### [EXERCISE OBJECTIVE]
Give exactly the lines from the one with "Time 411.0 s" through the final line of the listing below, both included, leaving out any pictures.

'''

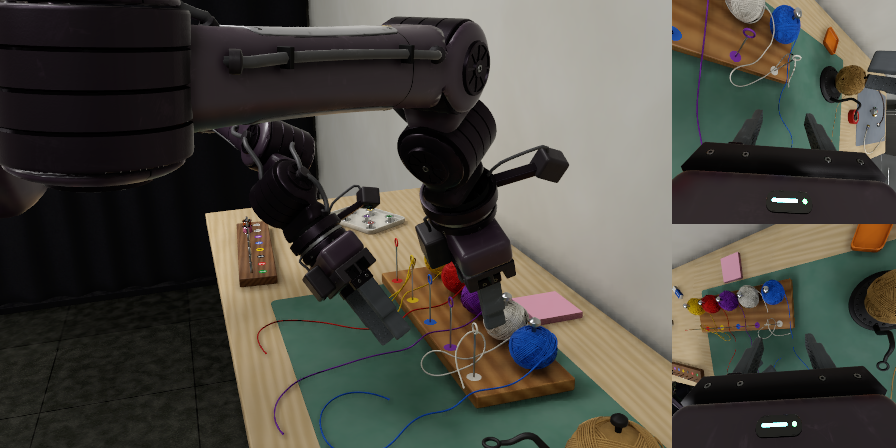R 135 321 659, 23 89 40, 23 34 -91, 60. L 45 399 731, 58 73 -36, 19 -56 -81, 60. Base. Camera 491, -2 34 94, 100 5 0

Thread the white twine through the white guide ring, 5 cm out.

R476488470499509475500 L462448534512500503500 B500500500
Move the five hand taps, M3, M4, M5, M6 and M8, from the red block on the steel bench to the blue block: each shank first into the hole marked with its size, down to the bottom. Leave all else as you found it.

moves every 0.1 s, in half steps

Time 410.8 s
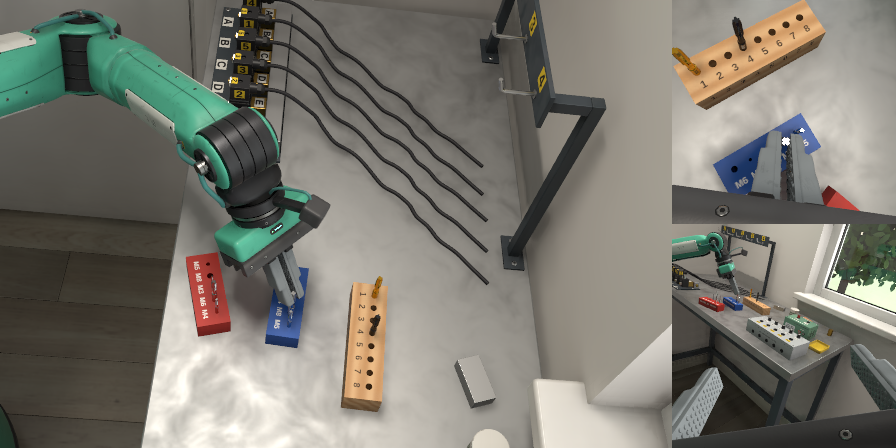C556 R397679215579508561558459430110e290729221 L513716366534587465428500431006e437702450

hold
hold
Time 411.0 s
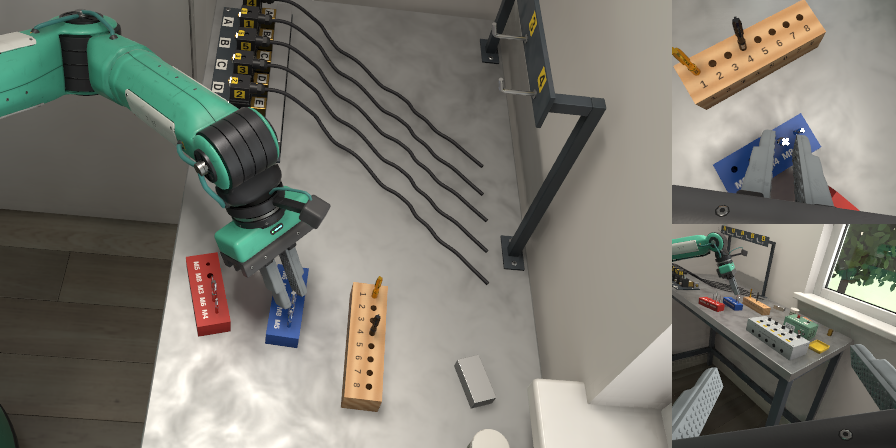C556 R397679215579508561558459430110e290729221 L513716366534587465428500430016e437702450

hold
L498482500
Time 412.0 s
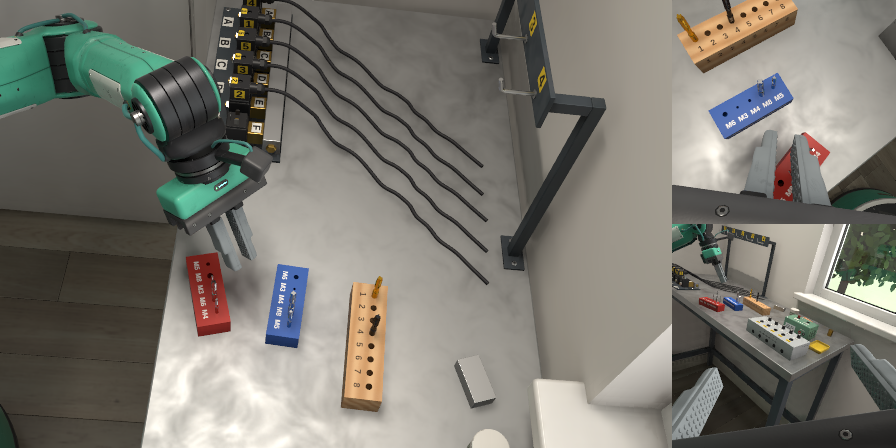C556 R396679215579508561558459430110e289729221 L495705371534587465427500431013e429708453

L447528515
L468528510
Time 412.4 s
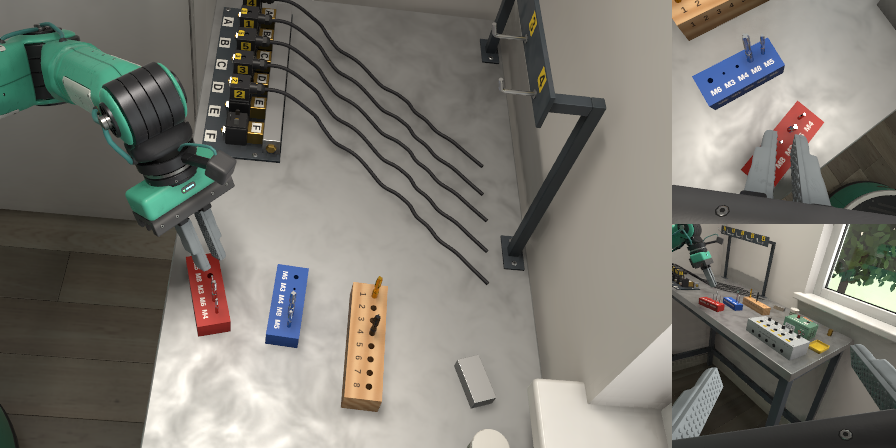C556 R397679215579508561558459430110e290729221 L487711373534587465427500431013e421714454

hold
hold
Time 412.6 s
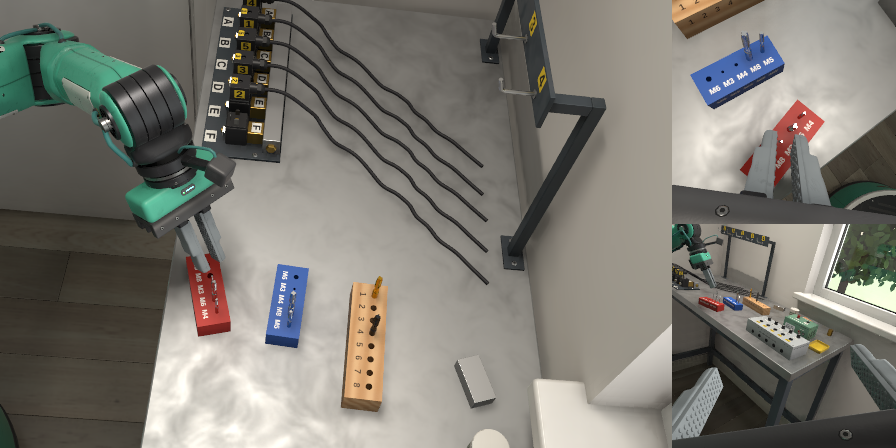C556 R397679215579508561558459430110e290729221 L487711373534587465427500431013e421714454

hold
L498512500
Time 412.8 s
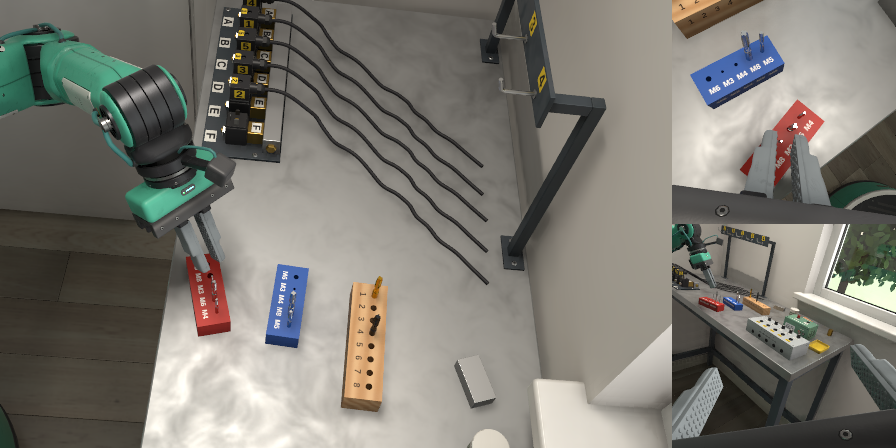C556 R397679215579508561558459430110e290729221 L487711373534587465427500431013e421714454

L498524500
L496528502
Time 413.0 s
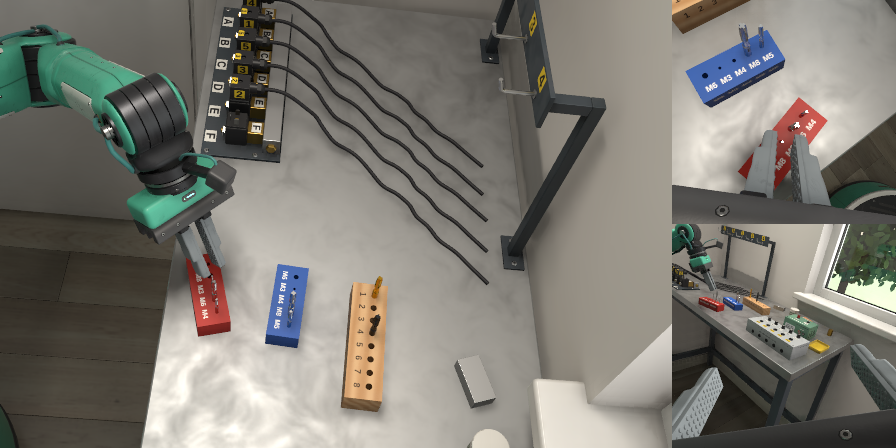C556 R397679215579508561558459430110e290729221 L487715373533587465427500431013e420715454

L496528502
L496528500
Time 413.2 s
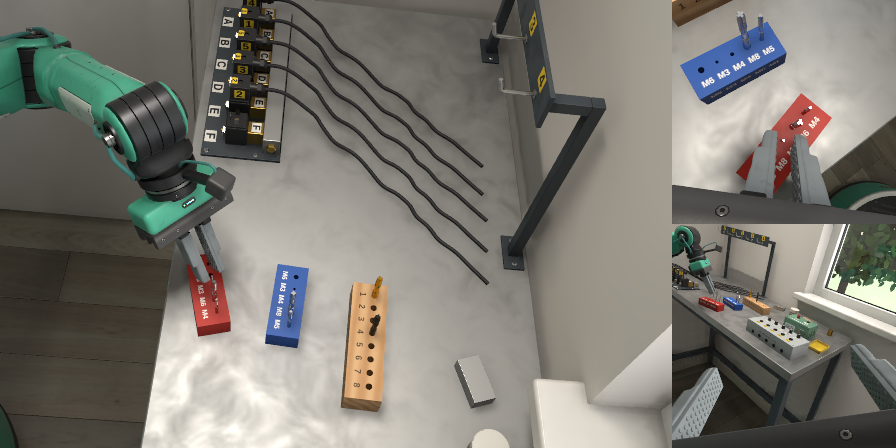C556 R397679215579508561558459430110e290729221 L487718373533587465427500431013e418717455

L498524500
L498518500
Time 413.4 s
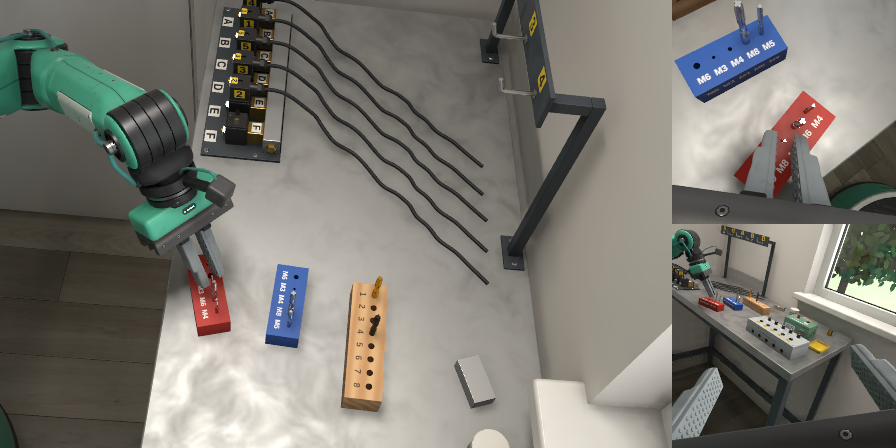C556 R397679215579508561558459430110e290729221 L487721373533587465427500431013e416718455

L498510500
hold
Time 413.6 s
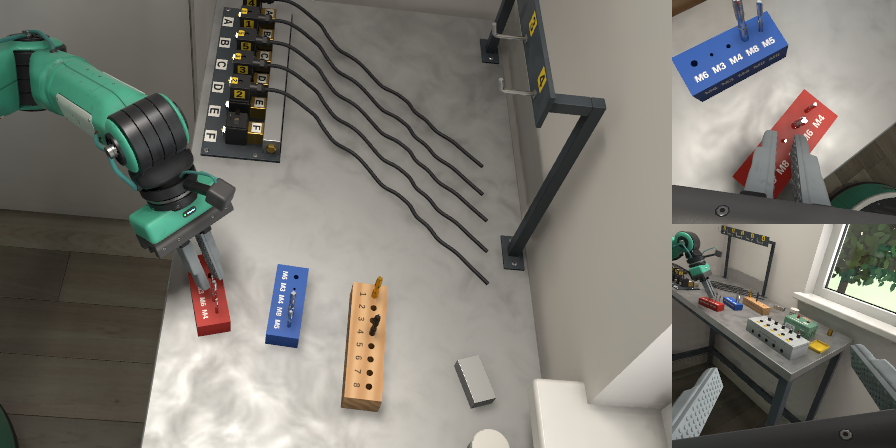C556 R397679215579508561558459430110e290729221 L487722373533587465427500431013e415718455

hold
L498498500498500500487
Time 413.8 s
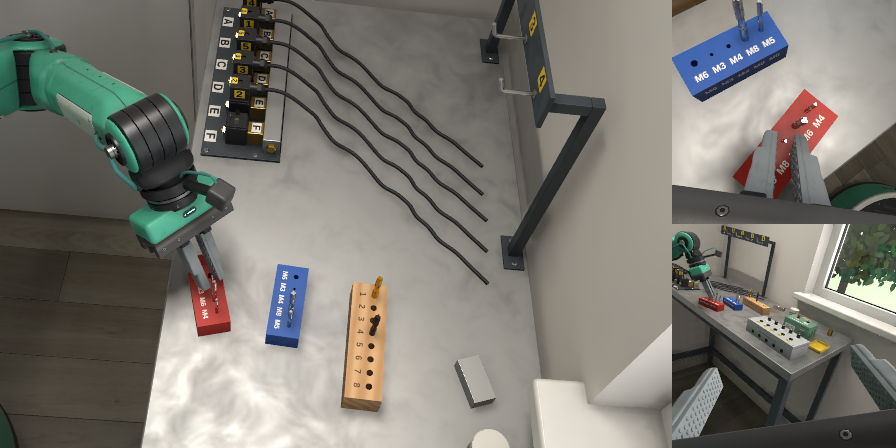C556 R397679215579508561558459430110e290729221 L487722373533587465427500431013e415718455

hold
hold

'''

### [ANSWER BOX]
Time 411.0 s
C556 R397679215579508561558459430110e290729221 L513716366534587465428500430016e437702450

hold
L498482500
Time 412.0 s
C556 R396679215579508561558459430110e289729221 L495705371534587465427500431013e429708453

L447528515
L468528510
Time 412.4 s
C556 R397679215579508561558459430110e290729221 L487711373534587465427500431013e421714454

hold
hold
Time 412.6 s
C556 R397679215579508561558459430110e290729221 L487711373534587465427500431013e421714454

hold
L498512500
Time 412.8 s
C556 R397679215579508561558459430110e290729221 L487711373534587465427500431013e421714454

L498524500
L496528502
Time 413.0 s
C556 R397679215579508561558459430110e290729221 L487715373533587465427500431013e420715454

L496528502
L496528500
Time 413.2 s
C556 R397679215579508561558459430110e290729221 L487718373533587465427500431013e418717455

L498524500
L498518500
Time 413.4 s
C556 R397679215579508561558459430110e290729221 L487721373533587465427500431013e416718455

L498510500
hold
Time 413.6 s
C556 R397679215579508561558459430110e290729221 L487722373533587465427500431013e415718455

hold
L498498500498500500487
Time 413.8 s
C556 R397679215579508561558459430110e290729221 L487722373533587465427500431013e415718455

hold
hold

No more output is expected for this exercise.